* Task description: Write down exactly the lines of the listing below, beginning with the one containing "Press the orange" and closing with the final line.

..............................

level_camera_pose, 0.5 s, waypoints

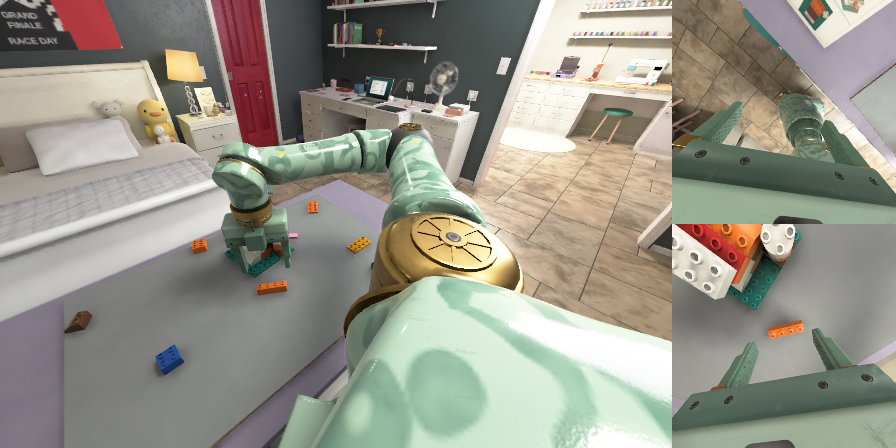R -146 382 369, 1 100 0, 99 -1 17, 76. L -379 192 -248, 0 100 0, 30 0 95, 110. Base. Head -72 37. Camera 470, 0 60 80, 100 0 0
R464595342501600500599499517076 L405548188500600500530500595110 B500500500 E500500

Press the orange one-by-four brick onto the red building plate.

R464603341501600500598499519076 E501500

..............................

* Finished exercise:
Press the orange one-by-four brick onto the red building plate.

R464603341501600500598499519076 E501500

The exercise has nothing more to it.